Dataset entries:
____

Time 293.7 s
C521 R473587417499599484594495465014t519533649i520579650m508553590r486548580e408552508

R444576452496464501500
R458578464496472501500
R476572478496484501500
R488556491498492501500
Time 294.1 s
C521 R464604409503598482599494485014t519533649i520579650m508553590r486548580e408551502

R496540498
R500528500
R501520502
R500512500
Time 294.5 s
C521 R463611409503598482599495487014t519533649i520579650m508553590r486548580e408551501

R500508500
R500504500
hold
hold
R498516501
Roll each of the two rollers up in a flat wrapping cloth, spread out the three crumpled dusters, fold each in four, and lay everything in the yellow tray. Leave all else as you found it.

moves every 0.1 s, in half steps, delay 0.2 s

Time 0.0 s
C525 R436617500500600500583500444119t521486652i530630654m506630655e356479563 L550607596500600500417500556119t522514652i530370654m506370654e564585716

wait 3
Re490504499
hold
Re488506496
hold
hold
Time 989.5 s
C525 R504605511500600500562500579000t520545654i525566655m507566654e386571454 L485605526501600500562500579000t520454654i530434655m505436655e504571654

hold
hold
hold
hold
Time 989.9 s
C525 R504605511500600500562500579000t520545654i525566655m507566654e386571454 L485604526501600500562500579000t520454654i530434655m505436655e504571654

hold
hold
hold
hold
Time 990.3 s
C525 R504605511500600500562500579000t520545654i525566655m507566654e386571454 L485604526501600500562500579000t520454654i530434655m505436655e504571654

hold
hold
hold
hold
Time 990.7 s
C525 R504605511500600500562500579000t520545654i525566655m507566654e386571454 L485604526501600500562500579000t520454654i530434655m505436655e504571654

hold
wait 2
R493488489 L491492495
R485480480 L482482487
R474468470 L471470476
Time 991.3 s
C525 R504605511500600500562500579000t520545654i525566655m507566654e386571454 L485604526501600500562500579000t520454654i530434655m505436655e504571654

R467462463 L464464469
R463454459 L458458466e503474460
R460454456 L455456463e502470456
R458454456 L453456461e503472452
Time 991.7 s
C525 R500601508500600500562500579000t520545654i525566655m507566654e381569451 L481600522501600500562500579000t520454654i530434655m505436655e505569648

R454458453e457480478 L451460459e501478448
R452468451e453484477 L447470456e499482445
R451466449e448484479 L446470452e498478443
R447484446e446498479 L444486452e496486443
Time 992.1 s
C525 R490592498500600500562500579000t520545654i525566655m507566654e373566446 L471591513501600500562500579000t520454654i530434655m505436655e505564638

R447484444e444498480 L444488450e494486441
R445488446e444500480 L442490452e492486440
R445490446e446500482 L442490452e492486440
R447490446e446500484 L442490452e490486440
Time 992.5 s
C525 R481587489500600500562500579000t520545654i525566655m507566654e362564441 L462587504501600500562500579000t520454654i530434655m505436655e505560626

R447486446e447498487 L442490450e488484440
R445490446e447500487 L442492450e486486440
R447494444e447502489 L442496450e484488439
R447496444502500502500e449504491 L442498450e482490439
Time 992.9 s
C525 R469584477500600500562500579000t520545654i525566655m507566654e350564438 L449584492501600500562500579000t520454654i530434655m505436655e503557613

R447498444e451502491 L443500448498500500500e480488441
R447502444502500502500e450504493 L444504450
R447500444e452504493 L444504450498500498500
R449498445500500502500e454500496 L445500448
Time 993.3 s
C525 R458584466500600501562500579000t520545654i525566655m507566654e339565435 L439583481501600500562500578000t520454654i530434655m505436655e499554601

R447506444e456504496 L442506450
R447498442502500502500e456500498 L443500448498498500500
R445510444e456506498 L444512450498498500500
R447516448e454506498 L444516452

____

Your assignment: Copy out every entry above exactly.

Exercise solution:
Time 293.7 s
C521 R473587417499599484594495465014t519533649i520579650m508553590r486548580e408552508

R444576452496464501500
R458578464496472501500
R476572478496484501500
R488556491498492501500
Time 294.1 s
C521 R464604409503598482599494485014t519533649i520579650m508553590r486548580e408551502

R496540498
R500528500
R501520502
R500512500
Time 294.5 s
C521 R463611409503598482599495487014t519533649i520579650m508553590r486548580e408551501

R500508500
R500504500
hold
hold
R498516501
Roll each of the two rollers up in a flat wrapping cloth, spread out the three crumpled dusters, fold each in four, and lay everything in the yellow tray. Leave all else as you found it.

moves every 0.1 s, in half steps, delay 0.2 s

Time 0.0 s
C525 R436617500500600500583500444119t521486652i530630654m506630655e356479563 L550607596500600500417500556119t522514652i530370654m506370654e564585716

wait 3
Re490504499
hold
Re488506496
hold
hold
Time 989.5 s
C525 R504605511500600500562500579000t520545654i525566655m507566654e386571454 L485605526501600500562500579000t520454654i530434655m505436655e504571654

hold
hold
hold
hold
Time 989.9 s
C525 R504605511500600500562500579000t520545654i525566655m507566654e386571454 L485604526501600500562500579000t520454654i530434655m505436655e504571654

hold
hold
hold
hold
Time 990.3 s
C525 R504605511500600500562500579000t520545654i525566655m507566654e386571454 L485604526501600500562500579000t520454654i530434655m505436655e504571654

hold
hold
hold
hold
Time 990.7 s
C525 R504605511500600500562500579000t520545654i525566655m507566654e386571454 L485604526501600500562500579000t520454654i530434655m505436655e504571654

hold
wait 2
R493488489 L491492495
R485480480 L482482487
R474468470 L471470476
Time 991.3 s
C525 R504605511500600500562500579000t520545654i525566655m507566654e386571454 L485604526501600500562500579000t520454654i530434655m505436655e504571654

R467462463 L464464469
R463454459 L458458466e503474460
R460454456 L455456463e502470456
R458454456 L453456461e503472452
Time 991.7 s
C525 R500601508500600500562500579000t520545654i525566655m507566654e381569451 L481600522501600500562500579000t520454654i530434655m505436655e505569648

R454458453e457480478 L451460459e501478448
R452468451e453484477 L447470456e499482445
R451466449e448484479 L446470452e498478443
R447484446e446498479 L444486452e496486443
Time 992.1 s
C525 R490592498500600500562500579000t520545654i525566655m507566654e373566446 L471591513501600500562500579000t520454654i530434655m505436655e505564638

R447484444e444498480 L444488450e494486441
R445488446e444500480 L442490452e492486440
R445490446e446500482 L442490452e492486440
R447490446e446500484 L442490452e490486440
Time 992.5 s
C525 R481587489500600500562500579000t520545654i525566655m507566654e362564441 L462587504501600500562500579000t520454654i530434655m505436655e505560626

R447486446e447498487 L442490450e488484440
R445490446e447500487 L442492450e486486440
R447494444e447502489 L442496450e484488439
R447496444502500502500e449504491 L442498450e482490439
Time 992.9 s
C525 R469584477500600500562500579000t520545654i525566655m507566654e350564438 L449584492501600500562500579000t520454654i530434655m505436655e503557613

R447498444e451502491 L443500448498500500500e480488441
R447502444502500502500e450504493 L444504450
R447500444e452504493 L444504450498500498500
R449498445500500502500e454500496 L445500448
Time 993.3 s
C525 R458584466500600501562500579000t520545654i525566655m507566654e339565435 L439583481501600500562500578000t520454654i530434655m505436655e499554601

R447506444e456504496 L442506450
R447498442502500502500e456500498 L443500448498498500500
R445510444e456506498 L444512450498498500500
R447516448e454506498 L444516452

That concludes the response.